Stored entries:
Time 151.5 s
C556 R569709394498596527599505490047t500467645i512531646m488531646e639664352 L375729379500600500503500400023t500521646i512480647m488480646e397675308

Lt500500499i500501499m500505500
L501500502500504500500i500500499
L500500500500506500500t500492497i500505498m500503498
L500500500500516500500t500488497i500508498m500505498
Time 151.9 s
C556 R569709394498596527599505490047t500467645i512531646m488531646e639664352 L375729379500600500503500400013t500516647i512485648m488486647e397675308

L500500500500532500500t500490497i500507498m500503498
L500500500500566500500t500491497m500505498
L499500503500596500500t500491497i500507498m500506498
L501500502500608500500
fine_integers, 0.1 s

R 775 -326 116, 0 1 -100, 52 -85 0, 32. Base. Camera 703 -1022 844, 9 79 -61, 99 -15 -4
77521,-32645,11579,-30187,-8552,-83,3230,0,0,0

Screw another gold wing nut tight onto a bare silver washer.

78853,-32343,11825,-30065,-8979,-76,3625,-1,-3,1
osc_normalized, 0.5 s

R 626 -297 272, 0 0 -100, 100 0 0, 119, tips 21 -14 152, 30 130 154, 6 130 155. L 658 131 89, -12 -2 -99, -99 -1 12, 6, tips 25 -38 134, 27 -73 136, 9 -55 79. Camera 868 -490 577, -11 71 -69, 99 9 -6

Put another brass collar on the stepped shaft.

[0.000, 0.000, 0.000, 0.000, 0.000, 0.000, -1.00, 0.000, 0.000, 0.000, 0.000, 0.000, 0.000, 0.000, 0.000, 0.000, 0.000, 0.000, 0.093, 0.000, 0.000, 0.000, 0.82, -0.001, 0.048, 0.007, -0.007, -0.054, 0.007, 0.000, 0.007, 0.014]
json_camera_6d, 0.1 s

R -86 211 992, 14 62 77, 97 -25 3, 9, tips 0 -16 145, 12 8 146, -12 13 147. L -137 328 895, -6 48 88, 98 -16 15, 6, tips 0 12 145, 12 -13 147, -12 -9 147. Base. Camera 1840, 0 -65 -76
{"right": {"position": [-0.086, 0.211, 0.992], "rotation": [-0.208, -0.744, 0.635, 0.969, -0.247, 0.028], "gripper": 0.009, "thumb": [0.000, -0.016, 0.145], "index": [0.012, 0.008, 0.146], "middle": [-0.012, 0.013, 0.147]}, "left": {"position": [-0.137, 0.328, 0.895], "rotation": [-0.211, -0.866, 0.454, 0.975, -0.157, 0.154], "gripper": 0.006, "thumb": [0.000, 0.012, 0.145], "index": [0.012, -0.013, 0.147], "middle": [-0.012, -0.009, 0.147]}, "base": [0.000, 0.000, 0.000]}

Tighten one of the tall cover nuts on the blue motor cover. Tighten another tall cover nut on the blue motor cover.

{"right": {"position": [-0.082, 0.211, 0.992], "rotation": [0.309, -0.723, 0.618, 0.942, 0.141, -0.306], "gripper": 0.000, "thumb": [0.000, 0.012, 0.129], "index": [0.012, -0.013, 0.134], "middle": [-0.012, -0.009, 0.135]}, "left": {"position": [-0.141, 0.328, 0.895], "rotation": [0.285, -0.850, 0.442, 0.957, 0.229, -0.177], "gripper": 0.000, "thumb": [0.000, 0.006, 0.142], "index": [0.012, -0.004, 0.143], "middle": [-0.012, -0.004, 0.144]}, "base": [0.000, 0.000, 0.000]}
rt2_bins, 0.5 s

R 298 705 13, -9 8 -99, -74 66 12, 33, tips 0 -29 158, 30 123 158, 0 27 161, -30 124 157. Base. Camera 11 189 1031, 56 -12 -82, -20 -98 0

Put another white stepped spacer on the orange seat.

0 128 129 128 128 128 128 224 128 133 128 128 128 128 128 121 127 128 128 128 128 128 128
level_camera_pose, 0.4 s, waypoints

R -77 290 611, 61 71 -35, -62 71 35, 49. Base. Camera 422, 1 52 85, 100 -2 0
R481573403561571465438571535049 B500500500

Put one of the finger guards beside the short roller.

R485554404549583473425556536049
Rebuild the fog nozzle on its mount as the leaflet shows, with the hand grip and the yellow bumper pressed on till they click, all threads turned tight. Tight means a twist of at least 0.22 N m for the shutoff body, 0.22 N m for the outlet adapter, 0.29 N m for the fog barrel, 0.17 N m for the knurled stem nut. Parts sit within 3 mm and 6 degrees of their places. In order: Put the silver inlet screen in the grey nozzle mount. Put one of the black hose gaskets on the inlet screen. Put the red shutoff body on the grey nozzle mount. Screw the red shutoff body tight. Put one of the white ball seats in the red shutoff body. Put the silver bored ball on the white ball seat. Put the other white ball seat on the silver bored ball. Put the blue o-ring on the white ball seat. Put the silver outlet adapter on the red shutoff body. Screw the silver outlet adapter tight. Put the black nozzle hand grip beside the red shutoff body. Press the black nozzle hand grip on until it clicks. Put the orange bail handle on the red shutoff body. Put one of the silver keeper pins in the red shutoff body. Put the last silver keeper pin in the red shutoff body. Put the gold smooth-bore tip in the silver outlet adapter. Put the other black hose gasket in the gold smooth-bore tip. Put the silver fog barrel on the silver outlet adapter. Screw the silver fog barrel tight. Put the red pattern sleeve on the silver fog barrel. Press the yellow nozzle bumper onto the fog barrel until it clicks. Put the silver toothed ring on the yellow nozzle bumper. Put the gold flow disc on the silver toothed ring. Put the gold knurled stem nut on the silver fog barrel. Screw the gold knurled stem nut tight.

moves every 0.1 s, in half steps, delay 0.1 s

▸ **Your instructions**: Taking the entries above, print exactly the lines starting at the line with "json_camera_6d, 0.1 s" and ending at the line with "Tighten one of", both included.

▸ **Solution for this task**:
json_camera_6d, 0.1 s

R -86 211 992, 14 62 77, 97 -25 3, 9, tips 0 -16 145, 12 8 146, -12 13 147. L -137 328 895, -6 48 88, 98 -16 15, 6, tips 0 12 145, 12 -13 147, -12 -9 147. Base. Camera 1840, 0 -65 -76
{"right": {"position": [-0.086, 0.211, 0.992], "rotation": [-0.208, -0.744, 0.635, 0.969, -0.247, 0.028], "gripper": 0.009, "thumb": [0.000, -0.016, 0.145], "index": [0.012, 0.008, 0.146], "middle": [-0.012, 0.013, 0.147]}, "left": {"position": [-0.137, 0.328, 0.895], "rotation": [-0.211, -0.866, 0.454, 0.975, -0.157, 0.154], "gripper": 0.006, "thumb": [0.000, 0.012, 0.145], "index": [0.012, -0.013, 0.147], "middle": [-0.012, -0.009, 0.147]}, "base": [0.000, 0.000, 0.000]}

Tighten one of the tall cover nuts on the blue motor cover. Tighten another tall cover nut on the blue motor cover.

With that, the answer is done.